FOR Tommy Fury, this wasn’t always the plan.

In fact, back in 2015, I can recall seeing him walking around a hotel in Düsseldorf, Germany, wearing a Team Fury tracksuit and using his brother’s impending success to Create your own dream. He spoke that day – the day of Tyson Fury’s life-changing victory over Wladimir Klitschko – about his stress and excitement, and he also told me it was because of moments like that. which he also decided to join boxing.
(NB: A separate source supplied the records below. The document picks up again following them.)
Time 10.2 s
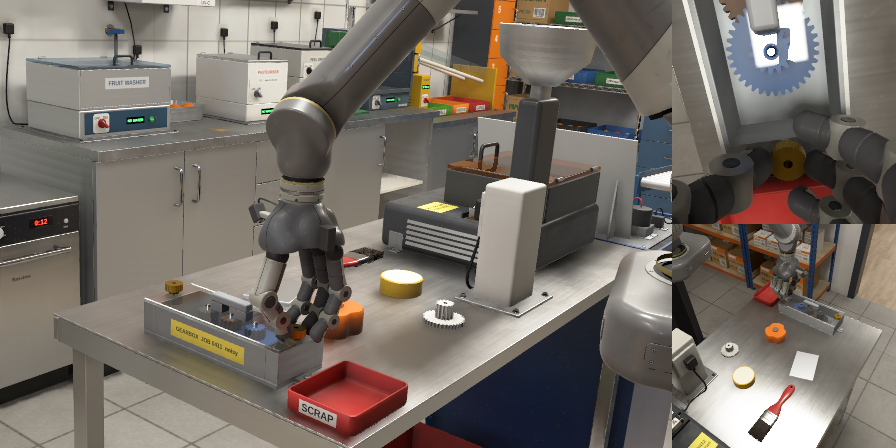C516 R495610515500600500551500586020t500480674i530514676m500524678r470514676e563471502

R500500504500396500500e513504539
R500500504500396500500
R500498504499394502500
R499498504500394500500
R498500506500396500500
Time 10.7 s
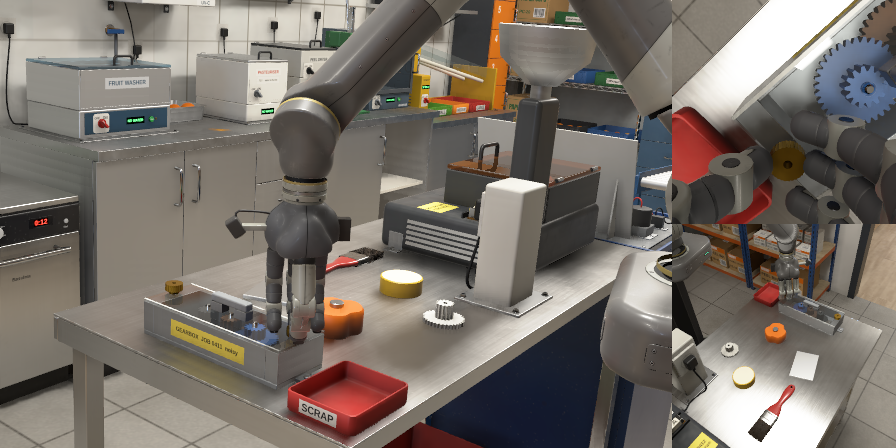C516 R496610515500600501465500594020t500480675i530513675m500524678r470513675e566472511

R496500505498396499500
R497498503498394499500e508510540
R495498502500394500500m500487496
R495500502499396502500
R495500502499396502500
At that time he was only 16 years old, although Tommy took the form of a much older boy. He’s also going to get bigger, in the span of two years his brother Tyson has managed to climb to the top of the weight class and succumb to a performance-enhancing drug controversy. , combined with bouts of depression, kept him out of the ring throughout 2016 and 2017.

However, by December 2018, Tyson was back in action and Tommy turned pro. A four-round match by Latvian Jevgenijs Andrejevs at Manchester Arena got Tommy started and in the next he stopped Callum Ide, a man without a win in 28 professional matches, in a match. the match. He’s young, of course, so time is on his side. Furthermore, while Tyson in his early years was able to take risks here and there thanks to his extensive amateur background, Tommy, boasting that he had no truly remarkable amateur background, not as lucky. Indeed, whenever in the pro ring, he comes across as crude the way all newbies do. A way of shouting potential and red flags in equal measure.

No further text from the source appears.